La cour de Cassation italienne estime qu'une mère rom qui mendie dans la rue avec son enfant de 4 ans ne peut être condamnée pour "esclavage" car "une telle conduite fait partie de la tradition culturelle d'un peuple", selon une décision rendue publique vendredi.

La décision de la cour a été immédiatement critiquée à droite comme à gauche de la classe politique italienne, relève samedi la presse italienne.

La décision de la cour de Cassation casse un jugement de la cour d'Appel de Naples condamnant à 5 ans de prison une mère de famille Rom qui mendiait dans les rues de la ville de Caserta, au nord de Naples, avec un bébé dans les bras et son enfant de quatre ans à ses côtés.

Mendiante en raison de sa pauvreté

Selon les juges de la Cassation, l'accusation d'esclavage ne pouvait être retenue contre la mère car elle ne faisait pas partie d'un gang d'exploitation de mineurs mais "mendiait en raison de sa pauvreté". En outre, elle ne le faisait que de 09H00 à 13H00 préservant ainsi un minimum de liberté à son enfant.

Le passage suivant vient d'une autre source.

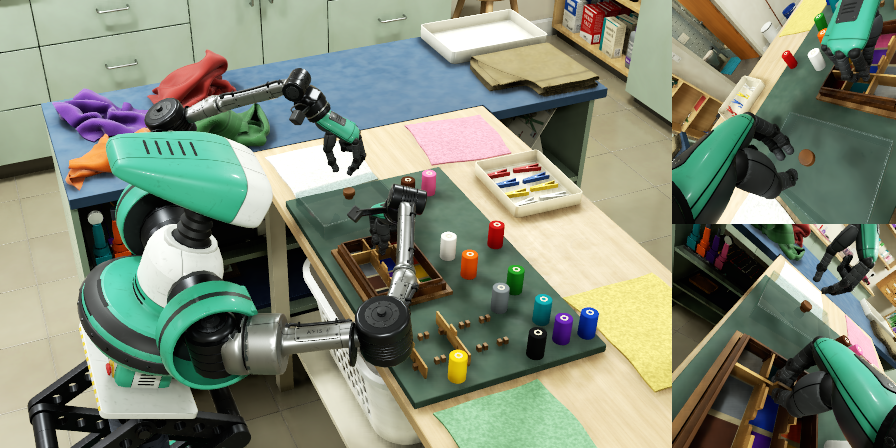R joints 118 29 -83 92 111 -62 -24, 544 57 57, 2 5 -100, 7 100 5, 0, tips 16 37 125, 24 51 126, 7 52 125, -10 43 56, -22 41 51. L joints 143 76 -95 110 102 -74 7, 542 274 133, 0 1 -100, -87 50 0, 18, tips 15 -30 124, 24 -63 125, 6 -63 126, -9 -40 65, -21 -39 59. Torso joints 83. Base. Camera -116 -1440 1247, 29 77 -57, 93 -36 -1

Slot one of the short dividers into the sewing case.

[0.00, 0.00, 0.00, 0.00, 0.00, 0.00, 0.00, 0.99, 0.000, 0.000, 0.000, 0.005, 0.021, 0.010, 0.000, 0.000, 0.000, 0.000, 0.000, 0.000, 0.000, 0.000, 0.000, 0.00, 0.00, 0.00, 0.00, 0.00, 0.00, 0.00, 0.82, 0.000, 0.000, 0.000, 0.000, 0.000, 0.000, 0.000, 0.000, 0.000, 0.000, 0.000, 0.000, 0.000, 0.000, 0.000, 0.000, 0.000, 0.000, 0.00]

Enfin, selon les juges de la Cassation qui ne retiennent éventuellement contre la mère que l'accusation de mauvais traitements à enfant, on ne peut "criminaliser des conduites qui entrent dans la tradition culturelle d'un peuple".

En première instance, Mia, la mère rom, avait été condamnée à 6 ans de prison pour "réduction en esclavage" et "mauvais traitements" de son enfant. En appel, la peine avait été réduite à 5 ans car n'avait été retenue contre elle que l'accusation d'esclavage.